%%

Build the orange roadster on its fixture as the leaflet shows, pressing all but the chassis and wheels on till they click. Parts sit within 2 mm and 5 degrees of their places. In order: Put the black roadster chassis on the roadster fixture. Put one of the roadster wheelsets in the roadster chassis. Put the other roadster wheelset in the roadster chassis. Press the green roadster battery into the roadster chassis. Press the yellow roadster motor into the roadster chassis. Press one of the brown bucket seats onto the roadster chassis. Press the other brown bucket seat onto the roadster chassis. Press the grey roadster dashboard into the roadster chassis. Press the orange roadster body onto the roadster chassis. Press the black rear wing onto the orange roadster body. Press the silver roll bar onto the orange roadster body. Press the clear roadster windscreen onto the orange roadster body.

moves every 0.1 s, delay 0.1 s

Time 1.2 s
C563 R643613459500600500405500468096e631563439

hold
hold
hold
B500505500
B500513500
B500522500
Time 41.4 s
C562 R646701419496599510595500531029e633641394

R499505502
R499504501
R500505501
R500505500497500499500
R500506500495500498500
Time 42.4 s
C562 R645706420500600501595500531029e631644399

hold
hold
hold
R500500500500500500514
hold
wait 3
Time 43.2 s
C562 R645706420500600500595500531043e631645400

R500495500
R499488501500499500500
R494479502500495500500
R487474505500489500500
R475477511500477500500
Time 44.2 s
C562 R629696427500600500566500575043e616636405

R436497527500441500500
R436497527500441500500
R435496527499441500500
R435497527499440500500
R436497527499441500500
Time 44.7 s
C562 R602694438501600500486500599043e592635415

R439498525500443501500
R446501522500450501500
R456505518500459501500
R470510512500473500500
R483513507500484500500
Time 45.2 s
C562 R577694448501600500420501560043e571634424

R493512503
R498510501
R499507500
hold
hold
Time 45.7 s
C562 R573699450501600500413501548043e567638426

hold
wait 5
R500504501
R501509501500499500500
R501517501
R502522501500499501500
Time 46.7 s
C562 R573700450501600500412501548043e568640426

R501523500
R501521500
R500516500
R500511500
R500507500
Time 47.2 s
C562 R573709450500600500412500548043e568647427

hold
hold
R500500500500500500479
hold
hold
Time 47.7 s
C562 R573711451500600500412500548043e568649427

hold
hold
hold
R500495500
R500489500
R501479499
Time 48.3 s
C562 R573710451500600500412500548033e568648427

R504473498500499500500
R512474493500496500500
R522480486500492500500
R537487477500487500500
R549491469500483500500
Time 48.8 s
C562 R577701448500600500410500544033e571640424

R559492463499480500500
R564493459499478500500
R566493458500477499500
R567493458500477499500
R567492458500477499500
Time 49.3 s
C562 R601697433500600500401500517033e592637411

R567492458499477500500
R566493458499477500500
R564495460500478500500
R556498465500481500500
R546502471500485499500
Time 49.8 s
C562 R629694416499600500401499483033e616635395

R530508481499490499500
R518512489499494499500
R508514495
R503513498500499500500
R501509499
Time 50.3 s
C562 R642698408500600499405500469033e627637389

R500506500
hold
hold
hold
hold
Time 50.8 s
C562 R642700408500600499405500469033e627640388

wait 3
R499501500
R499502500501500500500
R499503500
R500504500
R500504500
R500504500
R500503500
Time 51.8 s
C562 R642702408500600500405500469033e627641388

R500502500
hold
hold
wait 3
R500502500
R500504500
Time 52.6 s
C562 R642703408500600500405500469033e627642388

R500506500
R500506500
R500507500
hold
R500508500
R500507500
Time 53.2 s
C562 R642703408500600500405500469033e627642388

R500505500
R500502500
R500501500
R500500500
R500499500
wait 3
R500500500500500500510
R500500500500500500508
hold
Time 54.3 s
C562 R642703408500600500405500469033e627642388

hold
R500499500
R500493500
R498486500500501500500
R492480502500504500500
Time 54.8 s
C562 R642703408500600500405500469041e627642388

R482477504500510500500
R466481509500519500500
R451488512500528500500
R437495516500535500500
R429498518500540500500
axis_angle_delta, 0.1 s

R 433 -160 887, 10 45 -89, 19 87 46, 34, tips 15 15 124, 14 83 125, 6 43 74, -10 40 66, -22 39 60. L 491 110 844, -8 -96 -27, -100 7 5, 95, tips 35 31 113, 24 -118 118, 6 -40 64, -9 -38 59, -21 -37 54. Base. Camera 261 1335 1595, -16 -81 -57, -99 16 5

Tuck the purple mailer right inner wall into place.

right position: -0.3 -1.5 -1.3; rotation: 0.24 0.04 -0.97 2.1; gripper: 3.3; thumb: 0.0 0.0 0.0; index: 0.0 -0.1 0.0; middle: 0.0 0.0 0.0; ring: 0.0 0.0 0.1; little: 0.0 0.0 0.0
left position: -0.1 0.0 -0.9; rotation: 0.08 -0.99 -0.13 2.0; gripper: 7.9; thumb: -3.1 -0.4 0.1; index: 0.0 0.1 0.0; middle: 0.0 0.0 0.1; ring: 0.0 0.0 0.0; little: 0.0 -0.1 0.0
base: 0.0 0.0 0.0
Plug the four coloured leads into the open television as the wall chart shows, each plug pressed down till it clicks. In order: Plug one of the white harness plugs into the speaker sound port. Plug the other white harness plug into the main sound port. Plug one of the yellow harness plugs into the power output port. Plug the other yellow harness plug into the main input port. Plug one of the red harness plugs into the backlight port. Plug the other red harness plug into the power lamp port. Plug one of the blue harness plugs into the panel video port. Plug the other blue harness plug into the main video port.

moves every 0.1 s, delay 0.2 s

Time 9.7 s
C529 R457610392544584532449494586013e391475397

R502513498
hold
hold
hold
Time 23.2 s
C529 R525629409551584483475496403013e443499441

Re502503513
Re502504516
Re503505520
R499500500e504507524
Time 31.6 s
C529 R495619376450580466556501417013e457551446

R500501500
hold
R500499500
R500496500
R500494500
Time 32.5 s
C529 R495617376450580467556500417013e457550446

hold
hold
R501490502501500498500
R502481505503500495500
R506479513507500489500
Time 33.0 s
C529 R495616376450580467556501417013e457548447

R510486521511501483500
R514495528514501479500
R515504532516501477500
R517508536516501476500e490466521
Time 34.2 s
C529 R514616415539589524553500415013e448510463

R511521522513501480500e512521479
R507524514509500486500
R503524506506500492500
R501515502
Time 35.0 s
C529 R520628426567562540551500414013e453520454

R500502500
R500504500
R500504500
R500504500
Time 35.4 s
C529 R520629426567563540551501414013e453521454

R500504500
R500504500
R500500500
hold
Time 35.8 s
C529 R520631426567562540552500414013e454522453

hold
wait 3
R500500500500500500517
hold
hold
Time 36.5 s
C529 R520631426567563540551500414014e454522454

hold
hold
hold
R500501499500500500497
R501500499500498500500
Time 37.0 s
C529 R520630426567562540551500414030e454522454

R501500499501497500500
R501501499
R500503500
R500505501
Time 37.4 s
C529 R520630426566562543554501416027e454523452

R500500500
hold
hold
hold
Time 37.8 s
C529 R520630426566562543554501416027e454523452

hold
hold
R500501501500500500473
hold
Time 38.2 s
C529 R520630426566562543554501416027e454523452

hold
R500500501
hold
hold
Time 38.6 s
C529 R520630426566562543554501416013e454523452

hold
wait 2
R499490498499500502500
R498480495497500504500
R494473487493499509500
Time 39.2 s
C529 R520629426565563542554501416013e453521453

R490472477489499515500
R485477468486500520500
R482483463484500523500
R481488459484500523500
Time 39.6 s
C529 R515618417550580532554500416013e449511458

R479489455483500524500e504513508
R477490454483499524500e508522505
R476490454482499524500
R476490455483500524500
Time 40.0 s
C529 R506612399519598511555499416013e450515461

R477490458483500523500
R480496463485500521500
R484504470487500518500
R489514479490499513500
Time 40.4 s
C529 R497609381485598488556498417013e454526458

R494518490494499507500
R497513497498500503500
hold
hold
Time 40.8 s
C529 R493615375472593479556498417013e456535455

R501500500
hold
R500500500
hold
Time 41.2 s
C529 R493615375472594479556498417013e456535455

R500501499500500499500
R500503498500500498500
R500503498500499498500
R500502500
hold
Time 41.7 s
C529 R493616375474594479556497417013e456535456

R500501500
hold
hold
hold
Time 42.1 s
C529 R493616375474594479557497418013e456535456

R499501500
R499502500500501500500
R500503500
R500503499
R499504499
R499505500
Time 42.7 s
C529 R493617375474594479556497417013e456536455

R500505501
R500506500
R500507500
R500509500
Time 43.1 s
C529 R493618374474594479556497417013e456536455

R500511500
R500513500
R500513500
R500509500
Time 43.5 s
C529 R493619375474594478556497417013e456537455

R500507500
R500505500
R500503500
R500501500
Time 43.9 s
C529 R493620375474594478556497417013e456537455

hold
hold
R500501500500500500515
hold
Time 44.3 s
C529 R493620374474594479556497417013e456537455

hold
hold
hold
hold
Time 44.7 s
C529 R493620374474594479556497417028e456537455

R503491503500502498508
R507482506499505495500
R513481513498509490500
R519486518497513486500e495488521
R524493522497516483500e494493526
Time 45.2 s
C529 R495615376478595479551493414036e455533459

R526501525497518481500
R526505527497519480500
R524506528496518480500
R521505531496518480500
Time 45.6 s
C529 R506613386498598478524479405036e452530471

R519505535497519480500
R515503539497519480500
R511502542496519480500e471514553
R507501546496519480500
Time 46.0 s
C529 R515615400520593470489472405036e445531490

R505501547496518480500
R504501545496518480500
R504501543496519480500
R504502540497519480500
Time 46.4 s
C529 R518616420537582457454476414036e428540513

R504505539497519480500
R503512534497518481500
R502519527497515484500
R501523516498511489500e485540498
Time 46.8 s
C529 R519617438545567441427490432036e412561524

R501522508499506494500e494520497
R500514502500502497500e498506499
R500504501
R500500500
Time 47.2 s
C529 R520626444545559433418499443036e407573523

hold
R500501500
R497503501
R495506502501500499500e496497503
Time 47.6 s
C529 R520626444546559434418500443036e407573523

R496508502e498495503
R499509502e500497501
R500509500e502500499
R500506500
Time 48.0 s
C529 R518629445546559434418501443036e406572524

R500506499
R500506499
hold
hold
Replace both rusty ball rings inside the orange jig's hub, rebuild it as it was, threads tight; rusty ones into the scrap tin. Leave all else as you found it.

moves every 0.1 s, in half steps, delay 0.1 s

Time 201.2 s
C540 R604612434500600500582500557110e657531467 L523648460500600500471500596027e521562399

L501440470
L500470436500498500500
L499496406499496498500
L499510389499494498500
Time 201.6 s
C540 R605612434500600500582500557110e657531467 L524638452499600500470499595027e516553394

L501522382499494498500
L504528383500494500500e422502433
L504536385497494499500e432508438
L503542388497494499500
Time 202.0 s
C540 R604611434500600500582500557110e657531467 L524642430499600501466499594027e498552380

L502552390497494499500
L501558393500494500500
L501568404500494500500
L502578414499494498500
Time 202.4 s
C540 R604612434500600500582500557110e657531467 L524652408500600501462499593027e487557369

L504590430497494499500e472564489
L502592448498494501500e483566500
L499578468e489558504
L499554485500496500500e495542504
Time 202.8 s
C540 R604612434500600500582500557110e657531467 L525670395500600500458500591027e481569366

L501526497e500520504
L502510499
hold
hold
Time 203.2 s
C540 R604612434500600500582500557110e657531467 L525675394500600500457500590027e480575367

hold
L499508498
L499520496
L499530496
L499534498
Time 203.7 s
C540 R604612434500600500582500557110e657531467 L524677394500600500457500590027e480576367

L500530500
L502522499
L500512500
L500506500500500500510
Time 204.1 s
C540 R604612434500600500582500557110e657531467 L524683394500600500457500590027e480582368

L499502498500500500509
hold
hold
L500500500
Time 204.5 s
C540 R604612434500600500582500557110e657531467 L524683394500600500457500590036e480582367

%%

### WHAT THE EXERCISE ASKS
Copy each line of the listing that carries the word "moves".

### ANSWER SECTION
moves every 0.1 s, delay 0.1 s
moves every 0.1 s, delay 0.2 s
moves every 0.1 s, in half steps, delay 0.1 s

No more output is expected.